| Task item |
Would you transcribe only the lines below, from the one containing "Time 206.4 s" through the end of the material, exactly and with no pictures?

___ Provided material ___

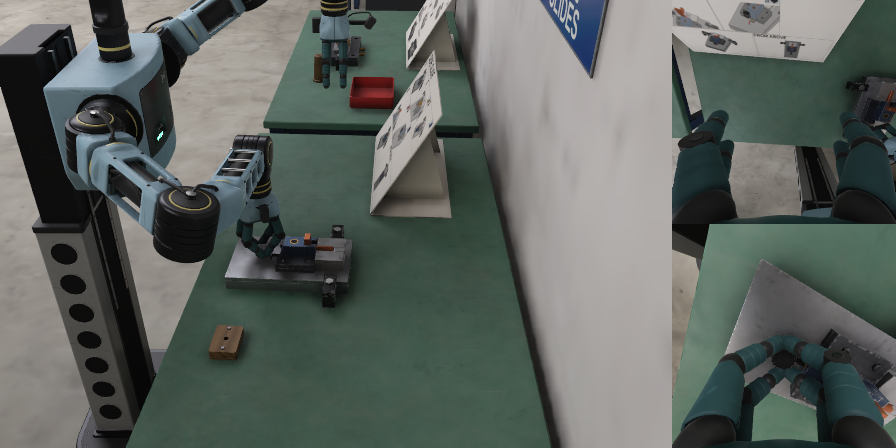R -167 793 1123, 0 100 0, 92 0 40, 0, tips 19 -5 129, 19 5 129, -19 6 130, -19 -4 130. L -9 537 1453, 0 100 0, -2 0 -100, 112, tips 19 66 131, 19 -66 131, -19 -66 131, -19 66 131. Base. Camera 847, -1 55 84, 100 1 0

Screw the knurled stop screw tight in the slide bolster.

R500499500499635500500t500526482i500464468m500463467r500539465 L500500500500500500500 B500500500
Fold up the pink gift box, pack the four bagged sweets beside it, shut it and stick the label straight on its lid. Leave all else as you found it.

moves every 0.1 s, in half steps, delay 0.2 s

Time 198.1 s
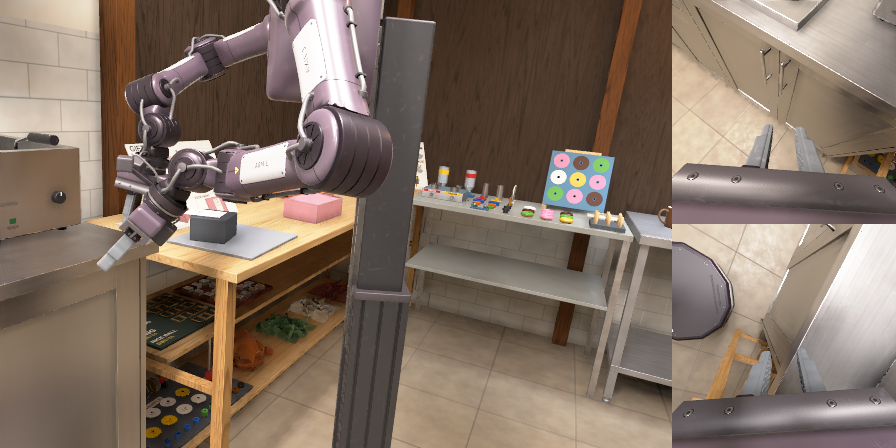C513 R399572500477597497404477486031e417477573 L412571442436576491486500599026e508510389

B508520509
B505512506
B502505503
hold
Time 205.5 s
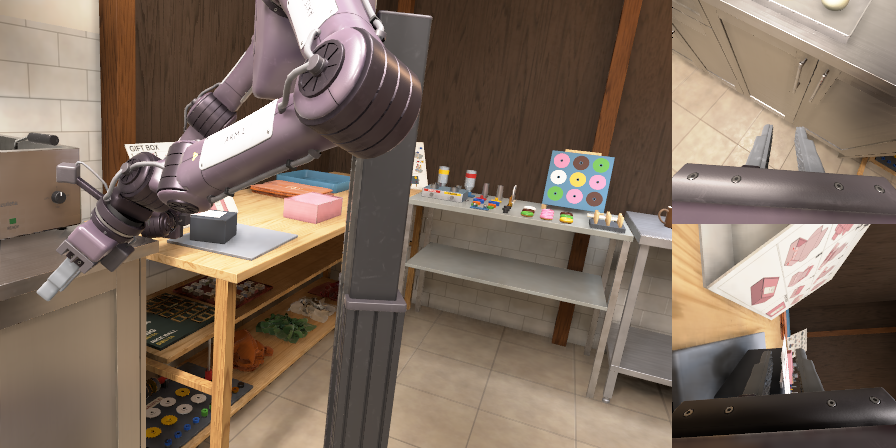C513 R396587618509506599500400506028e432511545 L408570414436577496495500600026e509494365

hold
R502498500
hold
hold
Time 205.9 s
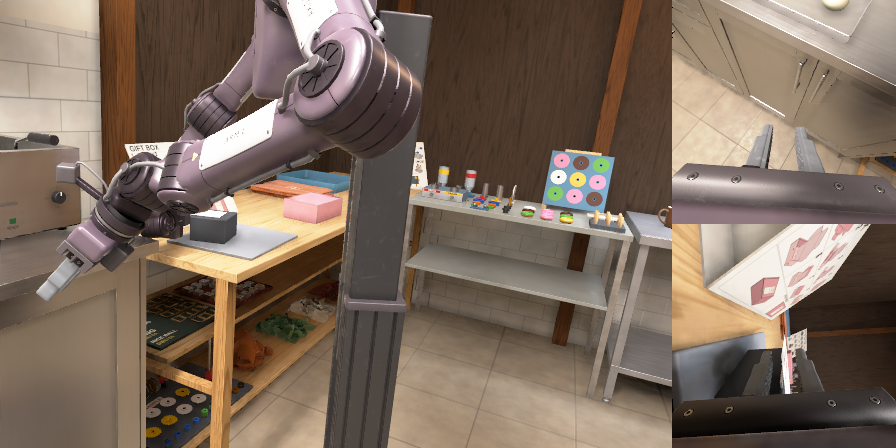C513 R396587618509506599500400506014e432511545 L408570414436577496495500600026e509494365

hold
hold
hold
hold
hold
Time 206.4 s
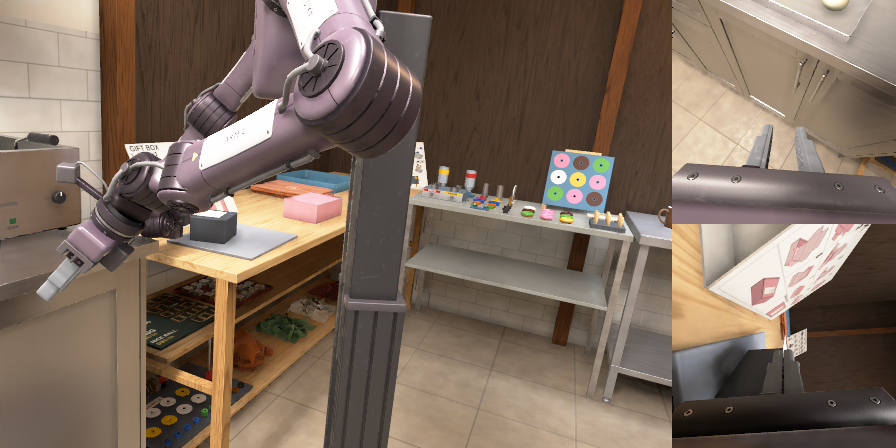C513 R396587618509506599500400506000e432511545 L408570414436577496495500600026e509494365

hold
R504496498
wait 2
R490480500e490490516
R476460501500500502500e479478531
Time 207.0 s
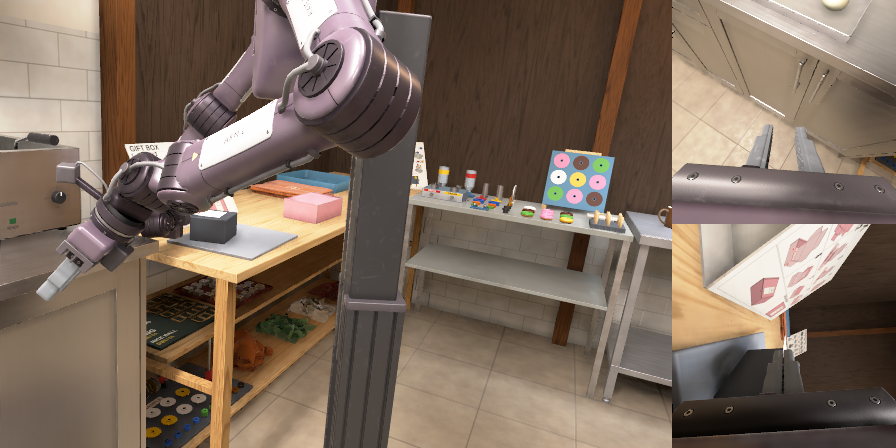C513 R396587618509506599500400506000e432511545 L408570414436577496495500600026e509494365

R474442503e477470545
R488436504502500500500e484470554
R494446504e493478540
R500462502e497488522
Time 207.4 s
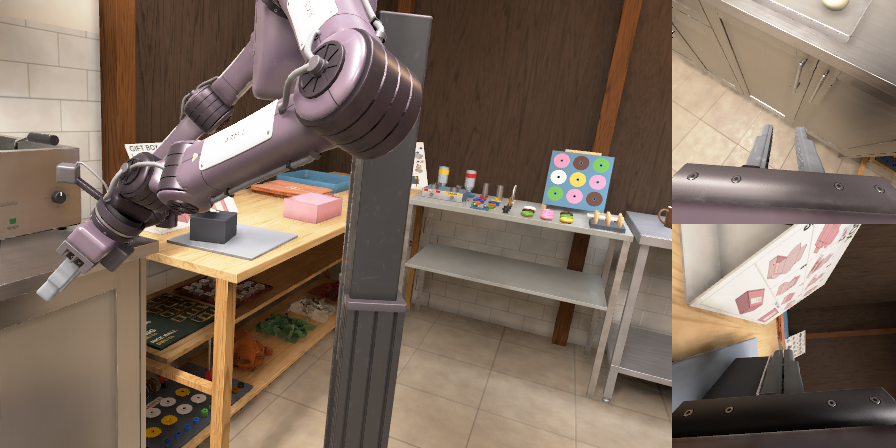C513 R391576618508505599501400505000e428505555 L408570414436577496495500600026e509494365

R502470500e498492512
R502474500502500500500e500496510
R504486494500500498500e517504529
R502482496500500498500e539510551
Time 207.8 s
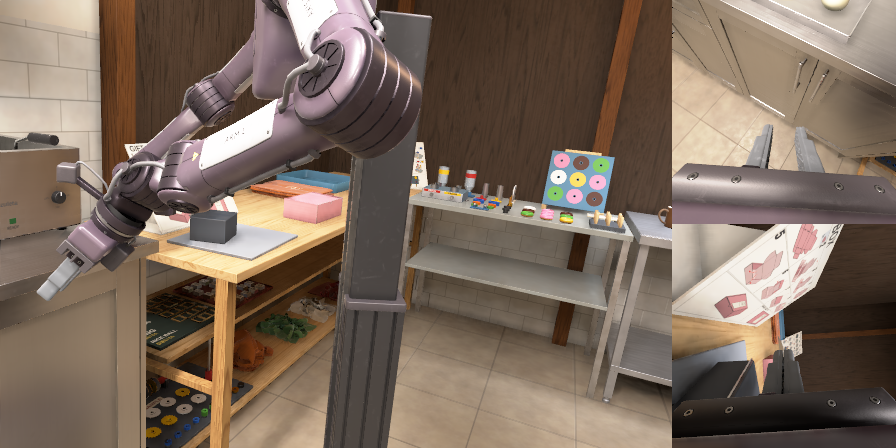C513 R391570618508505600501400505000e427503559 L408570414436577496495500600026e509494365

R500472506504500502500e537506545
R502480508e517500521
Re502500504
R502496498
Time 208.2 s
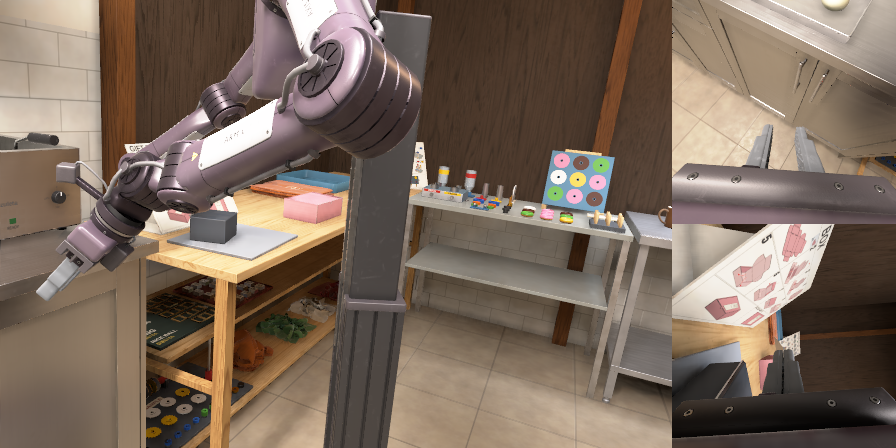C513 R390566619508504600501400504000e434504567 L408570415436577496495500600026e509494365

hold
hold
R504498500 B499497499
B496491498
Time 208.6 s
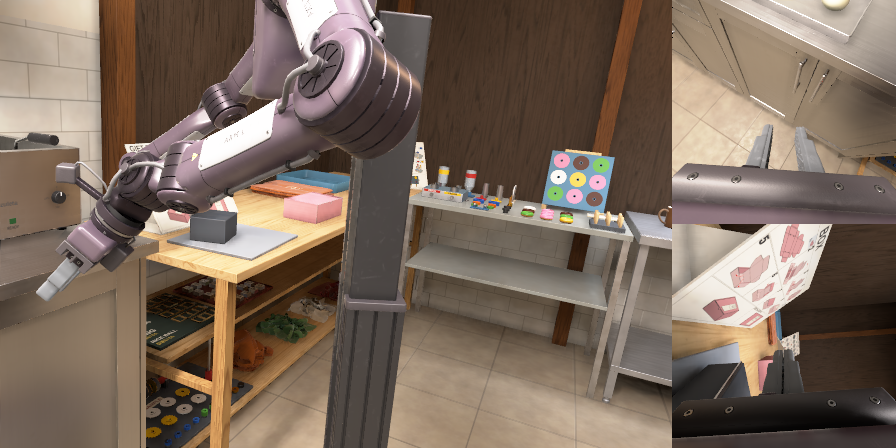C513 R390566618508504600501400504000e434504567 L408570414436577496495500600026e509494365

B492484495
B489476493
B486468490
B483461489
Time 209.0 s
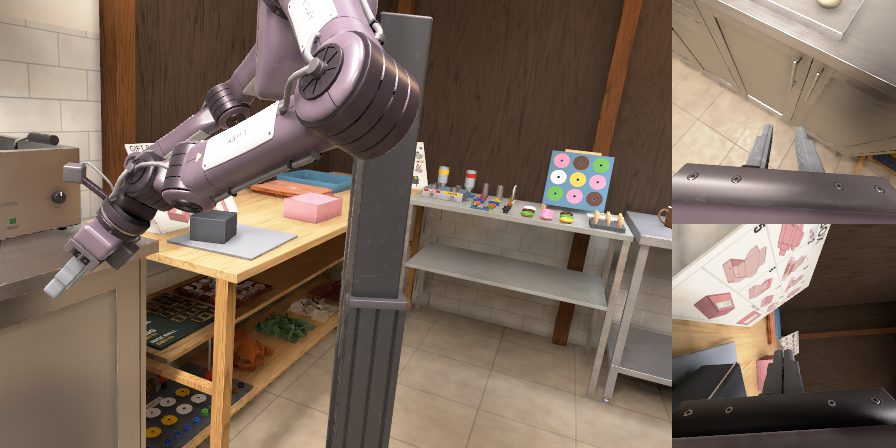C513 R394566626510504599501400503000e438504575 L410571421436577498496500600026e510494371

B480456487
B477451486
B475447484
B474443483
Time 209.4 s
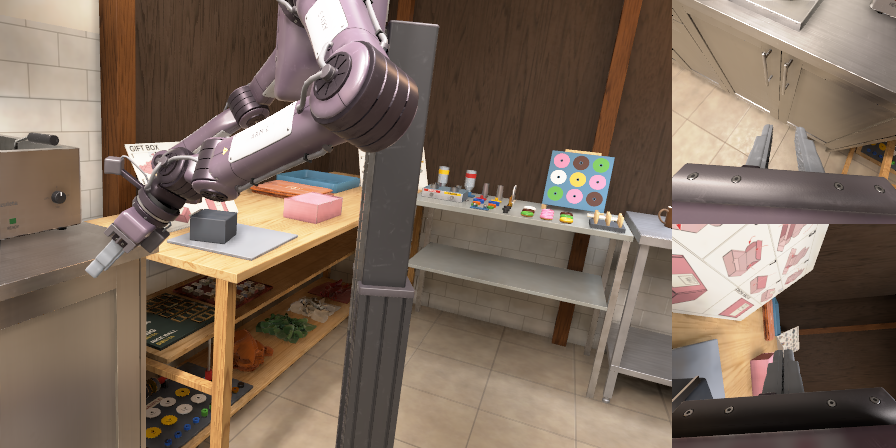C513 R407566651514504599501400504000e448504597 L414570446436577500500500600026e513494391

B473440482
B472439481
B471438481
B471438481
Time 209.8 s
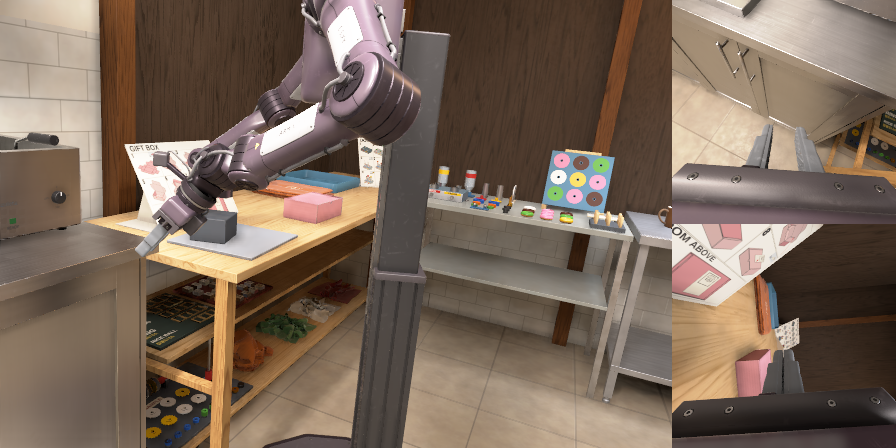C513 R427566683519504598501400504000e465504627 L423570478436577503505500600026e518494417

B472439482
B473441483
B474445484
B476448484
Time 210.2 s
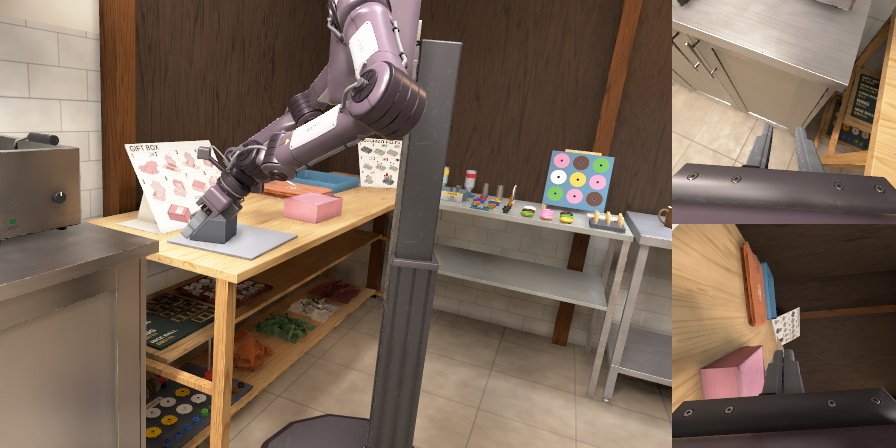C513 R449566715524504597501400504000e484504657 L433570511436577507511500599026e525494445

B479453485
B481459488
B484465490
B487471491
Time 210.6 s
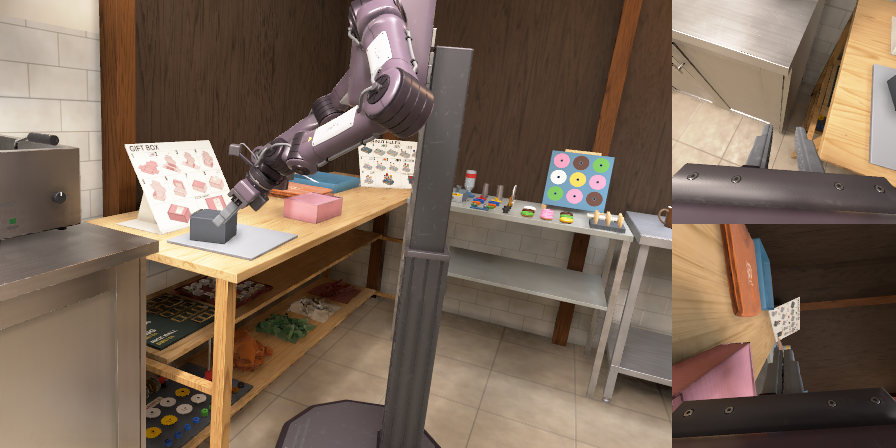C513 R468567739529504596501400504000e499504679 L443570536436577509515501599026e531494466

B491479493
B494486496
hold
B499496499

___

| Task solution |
Time 206.4 s
C513 R396587618509506599500400506000e432511545 L408570414436577496495500600026e509494365

hold
R504496498
wait 2
R490480500e490490516
R476460501500500502500e479478531
Time 207.0 s
C513 R396587618509506599500400506000e432511545 L408570414436577496495500600026e509494365

R474442503e477470545
R488436504502500500500e484470554
R494446504e493478540
R500462502e497488522
Time 207.4 s
C513 R391576618508505599501400505000e428505555 L408570414436577496495500600026e509494365

R502470500e498492512
R502474500502500500500e500496510
R504486494500500498500e517504529
R502482496500500498500e539510551
Time 207.8 s
C513 R391570618508505600501400505000e427503559 L408570414436577496495500600026e509494365

R500472506504500502500e537506545
R502480508e517500521
Re502500504
R502496498
Time 208.2 s
C513 R390566619508504600501400504000e434504567 L408570415436577496495500600026e509494365

hold
hold
R504498500 B499497499
B496491498
Time 208.6 s
C513 R390566618508504600501400504000e434504567 L408570414436577496495500600026e509494365

B492484495
B489476493
B486468490
B483461489
Time 209.0 s
C513 R394566626510504599501400503000e438504575 L410571421436577498496500600026e510494371

B480456487
B477451486
B475447484
B474443483
Time 209.4 s
C513 R407566651514504599501400504000e448504597 L414570446436577500500500600026e513494391

B473440482
B472439481
B471438481
B471438481
Time 209.8 s
C513 R427566683519504598501400504000e465504627 L423570478436577503505500600026e518494417

B472439482
B473441483
B474445484
B476448484
Time 210.2 s
C513 R449566715524504597501400504000e484504657 L433570511436577507511500599026e525494445

B479453485
B481459488
B484465490
B487471491
Time 210.6 s
C513 R468567739529504596501400504000e499504679 L443570536436577509515501599026e531494466

B491479493
B494486496
hold
B499496499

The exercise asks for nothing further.